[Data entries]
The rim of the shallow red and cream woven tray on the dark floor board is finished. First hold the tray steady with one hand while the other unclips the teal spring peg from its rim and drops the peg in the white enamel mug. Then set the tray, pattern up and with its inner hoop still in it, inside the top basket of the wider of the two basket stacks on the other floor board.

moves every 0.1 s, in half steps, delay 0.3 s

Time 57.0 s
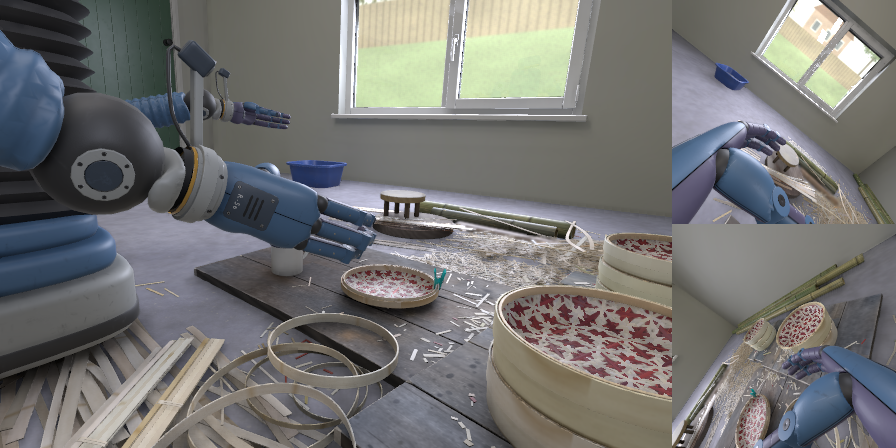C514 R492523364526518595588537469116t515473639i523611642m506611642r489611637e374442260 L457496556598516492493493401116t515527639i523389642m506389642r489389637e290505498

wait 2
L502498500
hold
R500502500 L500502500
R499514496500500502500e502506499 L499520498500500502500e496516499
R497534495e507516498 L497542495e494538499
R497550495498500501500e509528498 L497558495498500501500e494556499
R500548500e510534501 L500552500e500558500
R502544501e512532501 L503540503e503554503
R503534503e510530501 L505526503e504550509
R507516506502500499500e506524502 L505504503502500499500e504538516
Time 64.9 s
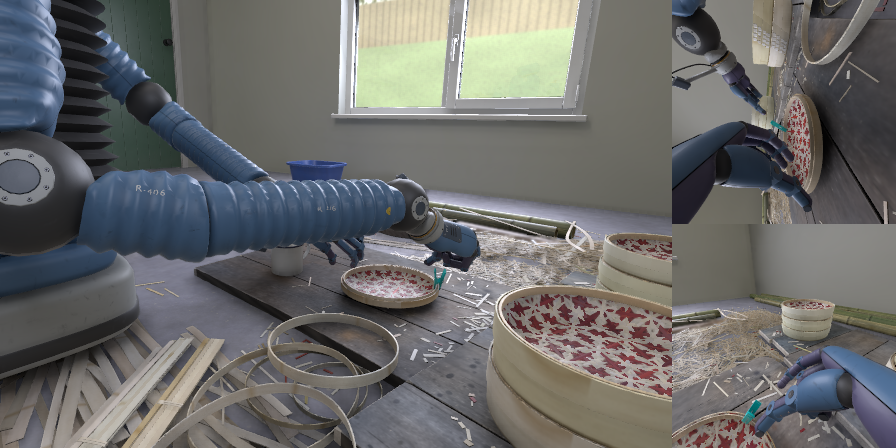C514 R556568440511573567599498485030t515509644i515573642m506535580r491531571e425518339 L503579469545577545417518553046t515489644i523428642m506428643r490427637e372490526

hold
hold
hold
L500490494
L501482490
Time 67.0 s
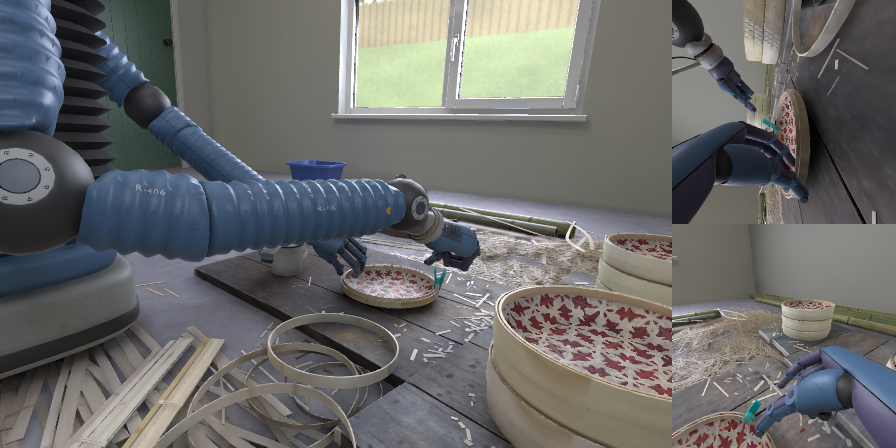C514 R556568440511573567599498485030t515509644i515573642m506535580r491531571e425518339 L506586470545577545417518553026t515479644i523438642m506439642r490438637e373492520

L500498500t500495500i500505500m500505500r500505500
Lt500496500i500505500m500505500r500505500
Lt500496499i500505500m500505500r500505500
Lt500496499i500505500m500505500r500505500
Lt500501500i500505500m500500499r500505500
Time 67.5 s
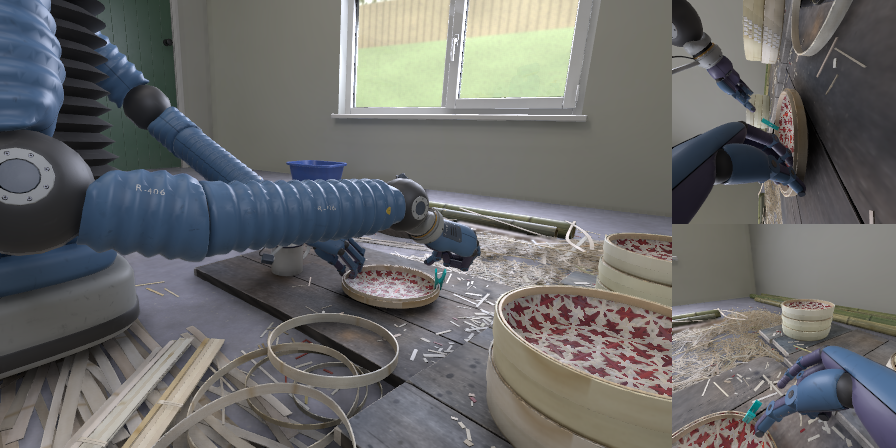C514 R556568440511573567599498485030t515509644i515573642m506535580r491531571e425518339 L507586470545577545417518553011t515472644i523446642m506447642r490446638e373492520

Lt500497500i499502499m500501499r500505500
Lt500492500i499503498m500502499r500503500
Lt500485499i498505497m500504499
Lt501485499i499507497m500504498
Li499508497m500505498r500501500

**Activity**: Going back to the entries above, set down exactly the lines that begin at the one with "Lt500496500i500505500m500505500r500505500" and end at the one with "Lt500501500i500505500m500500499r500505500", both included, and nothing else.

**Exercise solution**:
Lt500496500i500505500m500505500r500505500
Lt500496499i500505500m500505500r500505500
Lt500496499i500505500m500505500r500505500
Lt500501500i500505500m500500499r500505500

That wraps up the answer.